Meltdown et Spectre : quand la course à la performance laisse la sécurité sur le banc de touche…

A une époque où les besoins en termes d’efficacité des processeurs ne cessent d’augmenter, les failles Meltdown et Spectre viennent obscurcir cette course à la performance. En effet, trois failles sans précédents ont été publiées le 4 janvier 2018 et ont été répertoriées comme CVE-2017-5754 et CVE-2017-5753 pour Meltdown ainsi que CVE-2017-5715 pour Spectre.

Des microprocesseurs surboostés pour une performance accrue

Afin d’atteindre ces objectifs de performance sans cesse accrus, les processeurs modernes ont été développés de manière complexe.

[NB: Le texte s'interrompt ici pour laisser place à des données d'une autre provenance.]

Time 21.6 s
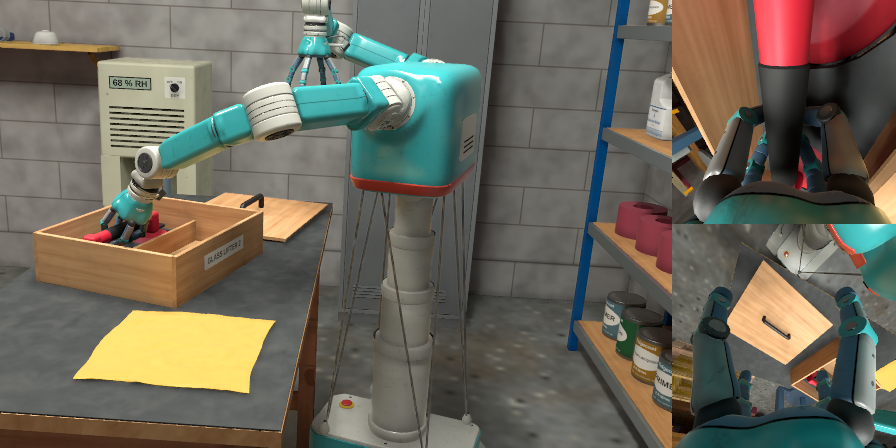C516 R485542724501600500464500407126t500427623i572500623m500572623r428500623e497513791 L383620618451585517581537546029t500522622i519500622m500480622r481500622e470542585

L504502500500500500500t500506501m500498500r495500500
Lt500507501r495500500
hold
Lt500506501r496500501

Des mécanismes, liés à l’augmentation perpétuelle de la fréquence d’horloge des microprocesseurs, ont été ajoutés à l’architecture originelle.

Le premier mécanisme novateur apporté aux microprocesseurs a été l’introduction de l’exécution prédictive des instructions. Auparavant, les microprocesseurs géraient les tâches en « file d’activités », c’est-à-dire de manière séquentielle. Mais aujourd’hui, lorsque que le processeur doit gérer une tâche prenant un temps trop important, il effectuera des instructions en avance afin d’éviter de rester inactif.

Dans tous les microprocesseurs modernes, des branches d’instructions parallèles sont créées. Après coup (une fois que la condition initiale est évaluée par exemple), la branche inutile est supprimée et l’exécution des instructions suivantes se fait sur la branche « valable ». Un travail en avance de phase est effectué par le microprocesseur et permet un gain de performance significatif.

La seconde innovation a été de permettre une relative perméabilité du cloisonnement d’espace mémoire entre les processus noyaux et utilisateurs.

Le microprocesseur vérifie, lors de chaque instruction, si on est autorisé, ou non, à accéder à la page mémoire de la requête concernée. En théorie, chaque processus est normalement capable d’accéder à des données de sa propre plage d’adresse virtuelle. En pratique, aujourd’hui toute la mémoire physique est « mappée », par le système d’exploitation, dans le noyau. Le gain pour les opérations des microprocesseurs est de permettre des transitions plus rapides entre les processus noyaux et utilisateurs, notamment dans le cadre de gestion des interruptions, puisqu’aucun changement dans le mapping de la mémoire n’est à prévoir.

Derrière la performance, des failles inédites dites « matérielles »

En avril 2017, de manière confidentielle, un groupe de chercheurs autrichiens et une équipe Google (« Project Zero ») ont exploité les deux mécanismes inhérents aux microprocesseurs présentés ci-dessus, en utilisant des attaques faisant partie de l’état de l’art actuel. Leurs mois de recherches ont permis la mise en lumière des failles Meltdown et Spectre.

Gardées secrètes pendant plusieurs mois, afin de mener des investigations en profondeur et pour laisser le temps aux constructeurs de préparer des correctifs, plusieurs documents et des Proofs of Concept ont été publiés afin de comprendre ces problèmes informatiques majeurs.

La spécificité de Meltdown et Spectre réside dans la nature même de ces failles. Elles ne sont pas de type « applicative ». Elles ne sont pas non plus des failles relatives aux systèmes d’exploitation. Ces failles sont « matérielles ». Elles touchent le cœur de nos appareils électroniques : les microprocesseurs. Cette caractéristique explique la portée inédite de ces failles, et surtout, cela signifie qu’elles sont présentes dans TOUS nos appareils : ordinateurs, smartphones et tablettes.

Trop d’optimisation tue l’optimisation…

Il est nécessaire de s’interroger sur l’ajout incessant de mécanismes d’optimisation. Nous pouvons, en effet, porter un regard critique sur les concessions qui ont été faites par les fabricants de microprocesseurs pendant toutes ces années, au profit d’une course effrénée à l’optimisation. La concession principale qui nous vient à l’esprit est de ne plus maitriser totalement l’unité calculatrice à la base de tous nos appareils électroniques du quotidien, et ainsi de s’exposer à une dérive majeure, comme celle constatée dans le cas présent.

Cette course à l’optimisation des microprocesseurs semble, en plus, provoquer l’effet inverse que celui escompté pendant des années. En effet les patchs actuellement développés pour contrer Meltdown et surtout Spectre, engendrent, dans la plupart des cas, des baisses de performances des processeurs de l’ordre de 5 à 30% dans certains cas.